While the tone of the novella is serious, it is vastly more light hearted than Hughes' suspense work. It is written as if she were taking a vacation from her "literary" fiction by grinding out a Hammett pastiche. It is just a minor footnote in mystery history, but it is fun, especially in its first half, where its plotting is richest. "The Spotted Pup" (1945) is one of three novellas Hughes wrote during 1945 - 1946 for Mystery Book, an atypical digest size magazine. Each issue's sole contents were two or three crime novellas. Their authors ranged from Golden Age novelists such as Margery Allingham, to private eye authors like Brett Halliday and Kurt Steel. A few pulp writers contributed, such as Cornell Woolrich, but most were writers of mystery books and for the slicks: for example, Anthony Boucher contributed what seems to be the only Sister Ursula novella, "Vacancy with Corpse" (1946).

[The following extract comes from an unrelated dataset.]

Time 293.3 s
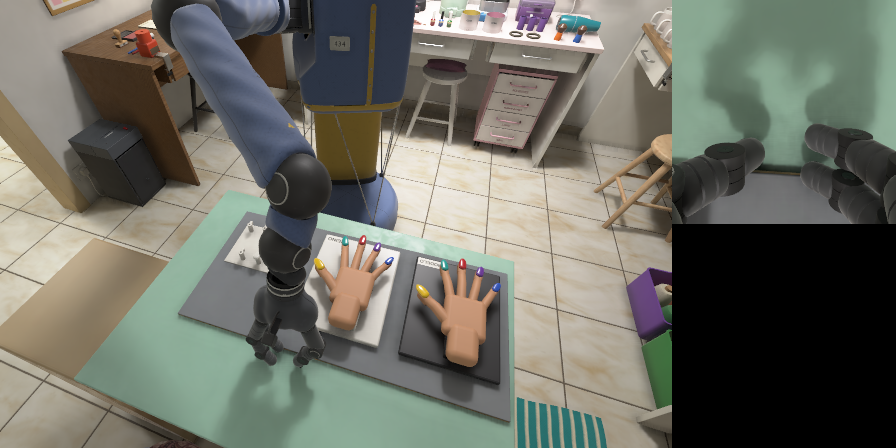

Hughes did publish a few detective stories in the pulps, and later her 1978 authorized biography of Erle Stanley Gardner; these associate her to a degree with the pulp tradition.

 

Bibliography

 

The So Blue Marble (1940)

The Cross-Eyed Bear (1940)

The Bamboo Blonde (1941)

The Fallen Sparrow (1942)

The Blackbirder (1943)

The Delicate Ape (1944)

Johnnie (1944)

Dread Journey (1945)

Ride the Pink Horse (1946)

The Scarlet Imperial aka Kiss For A Killer (1946)

In A Lonely Place (1947)

The Candy Kid (1950)

The Davidian Report (1952) aka The Body on the Bench

The Expendable Man (1963)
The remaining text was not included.